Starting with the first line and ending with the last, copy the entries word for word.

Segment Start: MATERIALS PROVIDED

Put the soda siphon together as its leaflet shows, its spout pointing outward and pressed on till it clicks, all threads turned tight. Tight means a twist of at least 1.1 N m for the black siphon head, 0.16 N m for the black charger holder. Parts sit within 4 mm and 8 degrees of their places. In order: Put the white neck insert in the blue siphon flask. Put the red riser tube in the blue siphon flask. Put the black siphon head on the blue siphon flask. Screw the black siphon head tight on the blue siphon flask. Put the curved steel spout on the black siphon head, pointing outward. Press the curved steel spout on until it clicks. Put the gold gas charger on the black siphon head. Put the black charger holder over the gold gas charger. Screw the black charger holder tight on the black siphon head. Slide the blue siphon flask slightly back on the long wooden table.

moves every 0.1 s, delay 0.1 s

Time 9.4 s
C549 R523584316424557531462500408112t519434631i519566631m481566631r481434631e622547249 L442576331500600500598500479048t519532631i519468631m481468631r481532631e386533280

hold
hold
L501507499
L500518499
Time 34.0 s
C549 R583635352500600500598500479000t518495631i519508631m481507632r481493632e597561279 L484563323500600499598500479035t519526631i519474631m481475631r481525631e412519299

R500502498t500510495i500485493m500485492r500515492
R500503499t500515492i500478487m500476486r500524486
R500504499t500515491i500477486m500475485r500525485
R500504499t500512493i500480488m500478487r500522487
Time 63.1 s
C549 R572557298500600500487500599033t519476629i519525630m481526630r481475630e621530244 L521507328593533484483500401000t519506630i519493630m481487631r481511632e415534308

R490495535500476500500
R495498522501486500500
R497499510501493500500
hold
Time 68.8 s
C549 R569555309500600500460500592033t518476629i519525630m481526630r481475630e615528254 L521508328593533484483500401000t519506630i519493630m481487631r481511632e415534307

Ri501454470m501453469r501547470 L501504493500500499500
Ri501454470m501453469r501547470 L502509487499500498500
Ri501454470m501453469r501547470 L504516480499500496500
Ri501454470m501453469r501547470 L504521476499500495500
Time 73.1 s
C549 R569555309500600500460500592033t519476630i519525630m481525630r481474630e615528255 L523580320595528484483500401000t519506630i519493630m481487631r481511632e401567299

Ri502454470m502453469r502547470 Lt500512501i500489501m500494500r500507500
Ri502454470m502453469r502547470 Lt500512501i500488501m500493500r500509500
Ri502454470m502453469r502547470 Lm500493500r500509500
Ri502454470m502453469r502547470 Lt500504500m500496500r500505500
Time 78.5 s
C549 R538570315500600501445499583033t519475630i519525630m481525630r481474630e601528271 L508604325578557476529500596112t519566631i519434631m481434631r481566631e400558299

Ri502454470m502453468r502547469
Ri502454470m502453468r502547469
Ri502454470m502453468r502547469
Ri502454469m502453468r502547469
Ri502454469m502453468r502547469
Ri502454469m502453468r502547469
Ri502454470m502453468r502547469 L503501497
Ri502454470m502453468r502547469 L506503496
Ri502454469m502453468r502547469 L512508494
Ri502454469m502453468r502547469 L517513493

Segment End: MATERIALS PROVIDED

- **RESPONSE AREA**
Put the soda siphon together as its leaflet shows, its spout pointing outward and pressed on till it clicks, all threads turned tight. Tight means a twist of at least 1.1 N m for the black siphon head, 0.16 N m for the black charger holder. Parts sit within 4 mm and 8 degrees of their places. In order: Put the white neck insert in the blue siphon flask. Put the red riser tube in the blue siphon flask. Put the black siphon head on the blue siphon flask. Screw the black siphon head tight on the blue siphon flask. Put the curved steel spout on the black siphon head, pointing outward. Press the curved steel spout on until it clicks. Put the gold gas charger on the black siphon head. Put the black charger holder over the gold gas charger. Screw the black charger holder tight on the black siphon head. Slide the blue siphon flask slightly back on the long wooden table.

moves every 0.1 s, delay 0.1 s

Time 9.4 s
C549 R523584316424557531462500408112t519434631i519566631m481566631r481434631e622547249 L442576331500600500598500479048t519532631i519468631m481468631r481532631e386533280

hold
hold
L501507499
L500518499
Time 34.0 s
C549 R583635352500600500598500479000t518495631i519508631m481507632r481493632e597561279 L484563323500600499598500479035t519526631i519474631m481475631r481525631e412519299

R500502498t500510495i500485493m500485492r500515492
R500503499t500515492i500478487m500476486r500524486
R500504499t500515491i500477486m500475485r500525485
R500504499t500512493i500480488m500478487r500522487
Time 63.1 s
C549 R572557298500600500487500599033t519476629i519525630m481526630r481475630e621530244 L521507328593533484483500401000t519506630i519493630m481487631r481511632e415534308

R490495535500476500500
R495498522501486500500
R497499510501493500500
hold
Time 68.8 s
C549 R569555309500600500460500592033t518476629i519525630m481526630r481475630e615528254 L521508328593533484483500401000t519506630i519493630m481487631r481511632e415534307

Ri501454470m501453469r501547470 L501504493500500499500
Ri501454470m501453469r501547470 L502509487499500498500
Ri501454470m501453469r501547470 L504516480499500496500
Ri501454470m501453469r501547470 L504521476499500495500
Time 73.1 s
C549 R569555309500600500460500592033t519476630i519525630m481525630r481474630e615528255 L523580320595528484483500401000t519506630i519493630m481487631r481511632e401567299

Ri502454470m502453469r502547470 Lt500512501i500489501m500494500r500507500
Ri502454470m502453469r502547470 Lt500512501i500488501m500493500r500509500
Ri502454470m502453469r502547470 Lm500493500r500509500
Ri502454470m502453469r502547470 Lt500504500m500496500r500505500
Time 78.5 s
C549 R538570315500600501445499583033t519475630i519525630m481525630r481474630e601528271 L508604325578557476529500596112t519566631i519434631m481434631r481566631e400558299

Ri502454470m502453468r502547469
Ri502454470m502453468r502547469
Ri502454470m502453468r502547469
Ri502454469m502453468r502547469
Ri502454469m502453468r502547469
Ri502454469m502453468r502547469
Ri502454470m502453468r502547469 L503501497
Ri502454470m502453468r502547469 L506503496
Ri502454469m502453468r502547469 L512508494
Ri502454469m502453468r502547469 L517513493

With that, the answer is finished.